"Sisu" von Jalmari Helander im Kino:Nazis können ihn nicht töten

"Sisu" von Jalmari Helander im Kino: Er weigert sich nur einfach, zu sterben - Jorma Tommila in "Sisu".

Er weigert sich nur einfach, zu sterben - Jorma Tommila in "Sisu".

(Foto: Sony)

Ein finnischer Western von ungewöhnlicher Reinheit, der am Ende des Zweiten Weltkriegs spielt: "Sisu" von Jalmari Helander.

Von Fritz Göttler

Ein weites Land, kahle Landschaften und kaltes Wetter, man kann sich hier leicht fernhalten vom Krieg, aber er ist immer noch präsent: Finnland im Jahr 1944, die deutschen Besatzer sind schon auf dem Rückzug. Manchmal gibt es einen roten Himmel, Flammenwände am Horizont, und viele der Straßen sind heillos vermint.

Mitten in der Einsamkeit hackt ein alter Mann ein Loch in die Erde und stößt plötzlich auf Gold. Er langt sich an den Kopf, kann das gar nicht fassen, packt die Satteltaschen voll und macht sich auf den Weg, die mehr als 500 Meilen bis zur nächsten Bank. Ein Trupp deutscher Soldaten, dem er begegnet, lässt den alten Reiter ungehindert passieren - wo du hingehst, erklären sie mit zynischer Freundlichkeit, gibt es nichts mehr für dich. Politik der verbrannten Erde!

Der Alte ist Aatami (offenbar eine finnische Version von Adam) Korpi, verkörpert von Jorma Tommila. Er war ein finsterer, verbissener Soldat, hat im Krieg, damals noch gegen die Sowjetunion, seine Familie verloren und über dreihundert Feinde getötet.

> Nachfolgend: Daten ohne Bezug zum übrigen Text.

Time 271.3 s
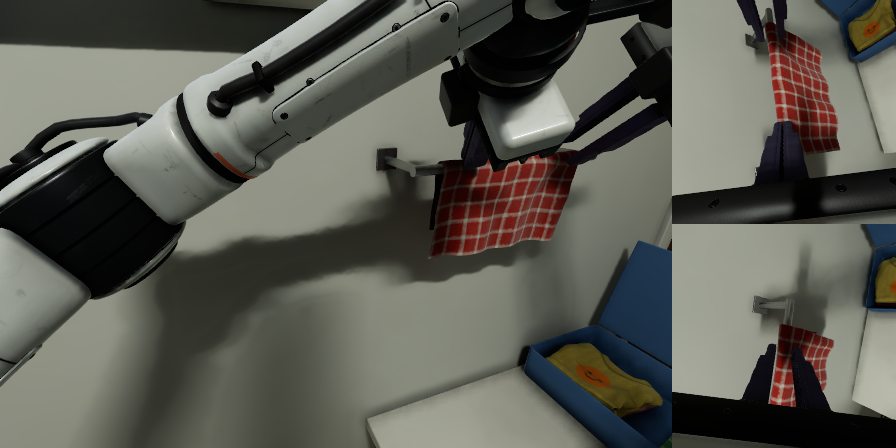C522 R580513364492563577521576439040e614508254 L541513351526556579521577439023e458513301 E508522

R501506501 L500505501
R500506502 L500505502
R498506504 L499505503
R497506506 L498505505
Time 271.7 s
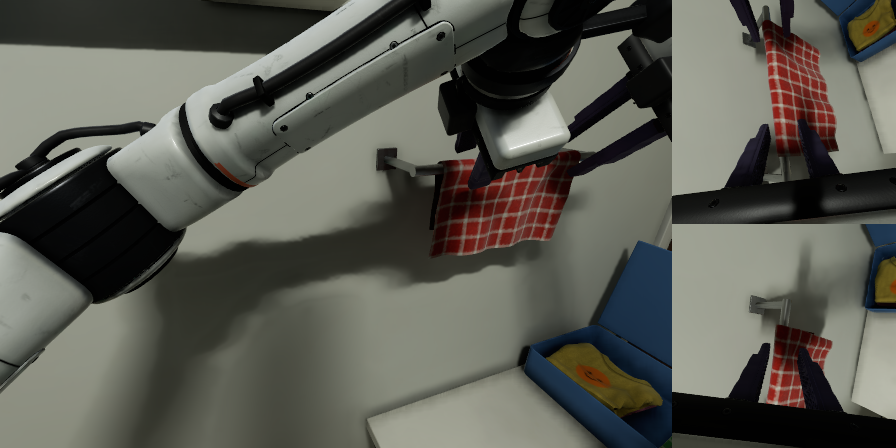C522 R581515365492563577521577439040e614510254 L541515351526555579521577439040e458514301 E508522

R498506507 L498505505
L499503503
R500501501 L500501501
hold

Er war eine Kampfmaschine - und ist das immer noch, was die deutschen Soldaten zu spüren bekommen, als sie von dem Gold des Alten erfahren und dieses für sich wollen.

Sisu, heißt es, sei eine Form von Mut und unvorstellbarer Entschlossenheit

Regisseur Jalmari Helander hat 2014 schon mal ein kleines Action-Märchen gedreht, "Big Game": Ein vierzehn Jahre junger Finne rettet den US-Präsidenten, dessen Air Force One-Jet in der Wildnis abgestürzt ist. Der Präsident ist Samuel L. Jackson, der junge Bursche ist Onni Tommila, der Sohn von Jorma und Neffe von Regisseur Helander - er hat auch hier wieder eine kleine Rolle.

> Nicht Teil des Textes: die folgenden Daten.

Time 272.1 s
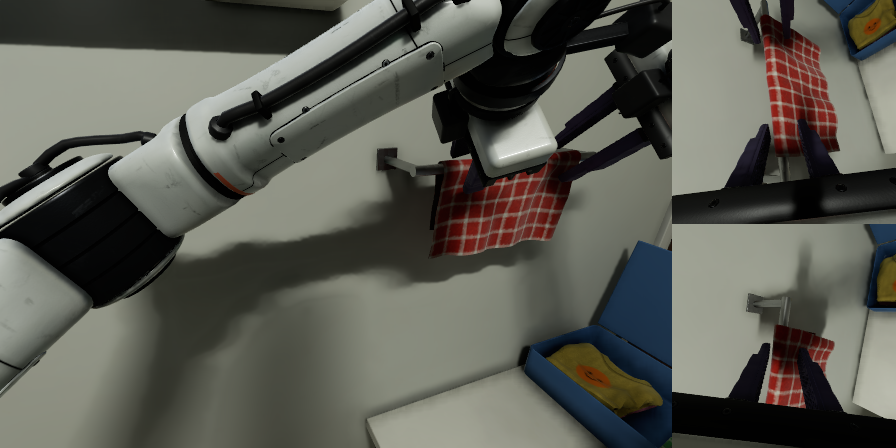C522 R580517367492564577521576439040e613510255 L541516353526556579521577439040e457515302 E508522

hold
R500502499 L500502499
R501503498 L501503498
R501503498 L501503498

Der Film ist ein Finnowestern von geradezu abstrakter Reinheit, wie er Landschaften einsetzt, Splatter und Gewalt, stoische Unbeweglichkeit und überhebliche Verachtung, Kriegsverbrechen auch an Frauen und die Rache der Unterdrückten. Der amerikanische Western hat stets amerikanische Geschichte reflektiert, als man dann in den Sechzigern in Italien mit den Western anfing, hat man die alten Mythen wiederbelebt. Sisu, heißt es zu Beginn, sei eine Form von Mut und unvorstellbarer Entschlossenheit, wenn alle Hoffnung verloren ist ...

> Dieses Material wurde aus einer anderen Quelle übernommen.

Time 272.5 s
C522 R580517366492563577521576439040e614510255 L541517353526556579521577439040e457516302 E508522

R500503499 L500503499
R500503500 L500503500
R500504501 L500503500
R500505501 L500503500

"Sisu" erzählt von Untergang und Wiedergeburt, eine sarkastische Passionsgeschichte. Man muss seine Identität auslöschen, um zu überleben - einmal tränkt der Alte sich mit auslaufendem Benzin, damit die auf ihn gehetzten Hunde seinen Körpergeruch nicht wahrnehmen. Ist er unsterblich, fragt einer der Soldaten, und eine junge Frau antwortet lakonisch: "Nein ... er weigert sich bloß zu sterben." Diese Unzerstörbarkeit erinnert an die verrückten Cartoons der Fünfziger, sisu wäre dann eine Art finnische looniness.

Sisu, 2023 - Regie, Buch. Jalmari Helander. Kamera: Kjell Langerroos. Schnitt: Juho Virulainen. Musik: Juri Seppa, Tuomas Väinölä. Mit: Jorma Tommila, Aksel Hennie, Jack Doolan, Mimosa Willamo, Onni Tommila. Sony, 91 Minuten. Kinostart: 11. Mai 2023.